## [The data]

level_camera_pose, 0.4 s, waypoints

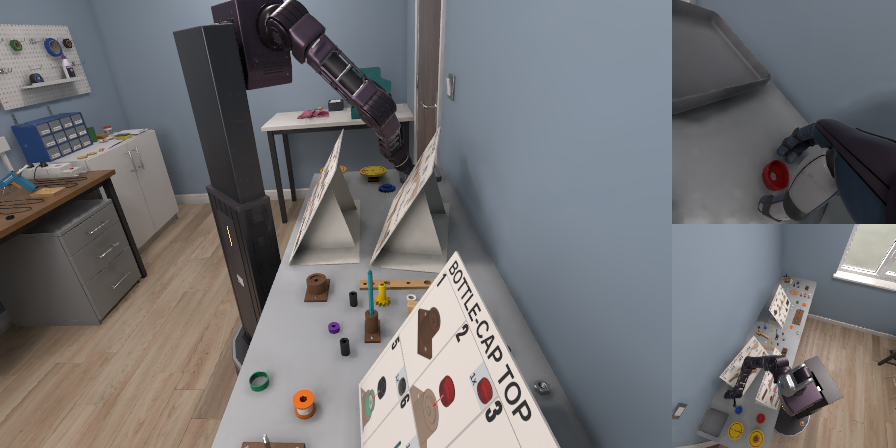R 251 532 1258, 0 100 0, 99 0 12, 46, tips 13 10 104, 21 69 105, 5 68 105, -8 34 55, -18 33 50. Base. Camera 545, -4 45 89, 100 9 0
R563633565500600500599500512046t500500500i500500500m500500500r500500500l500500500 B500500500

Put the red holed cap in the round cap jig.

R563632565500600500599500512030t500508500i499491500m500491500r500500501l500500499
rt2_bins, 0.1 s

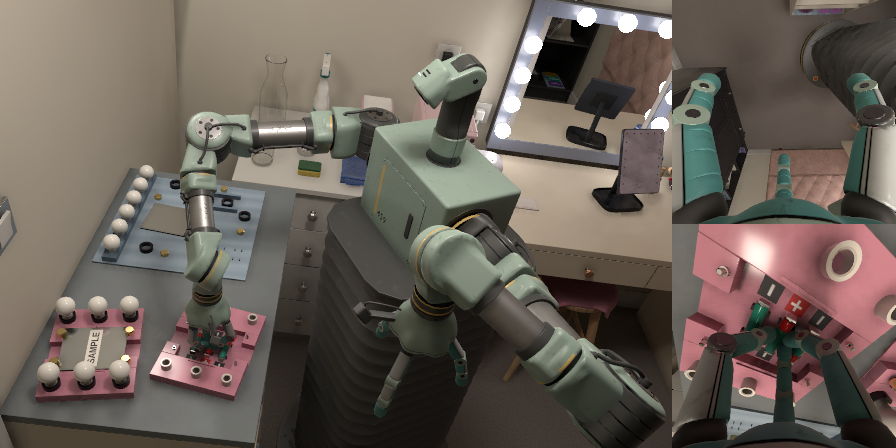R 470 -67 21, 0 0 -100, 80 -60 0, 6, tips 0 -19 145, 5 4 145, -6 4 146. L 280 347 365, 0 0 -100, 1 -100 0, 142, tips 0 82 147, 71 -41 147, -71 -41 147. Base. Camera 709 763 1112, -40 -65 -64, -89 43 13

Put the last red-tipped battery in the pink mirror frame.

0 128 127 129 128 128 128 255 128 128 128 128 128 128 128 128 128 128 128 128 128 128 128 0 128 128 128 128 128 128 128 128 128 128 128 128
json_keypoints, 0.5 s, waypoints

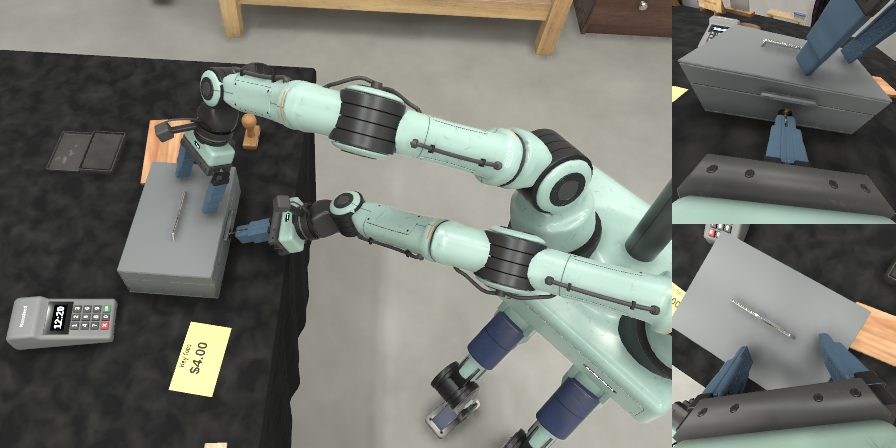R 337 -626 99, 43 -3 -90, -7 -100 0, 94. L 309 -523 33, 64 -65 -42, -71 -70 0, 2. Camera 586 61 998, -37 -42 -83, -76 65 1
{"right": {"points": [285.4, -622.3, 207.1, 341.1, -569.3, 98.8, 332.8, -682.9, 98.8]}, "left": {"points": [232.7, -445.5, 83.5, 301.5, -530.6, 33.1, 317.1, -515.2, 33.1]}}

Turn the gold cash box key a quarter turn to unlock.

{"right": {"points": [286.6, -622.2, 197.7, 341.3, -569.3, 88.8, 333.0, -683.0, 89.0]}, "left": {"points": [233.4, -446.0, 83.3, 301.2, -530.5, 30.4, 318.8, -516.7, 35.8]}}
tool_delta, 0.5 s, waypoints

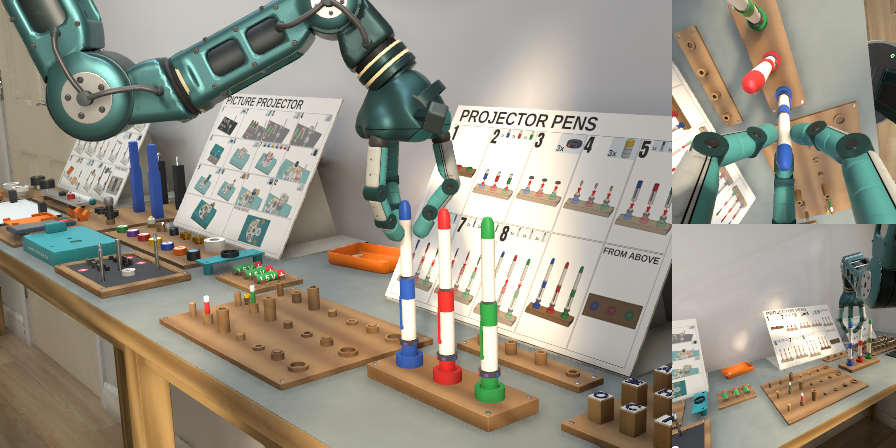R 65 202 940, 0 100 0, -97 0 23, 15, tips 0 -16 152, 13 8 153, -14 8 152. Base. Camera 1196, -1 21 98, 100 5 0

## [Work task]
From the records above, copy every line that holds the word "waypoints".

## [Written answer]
level_camera_pose, 0.4 s, waypoints
json_keypoints, 0.5 s, waypoints
tool_delta, 0.5 s, waypoints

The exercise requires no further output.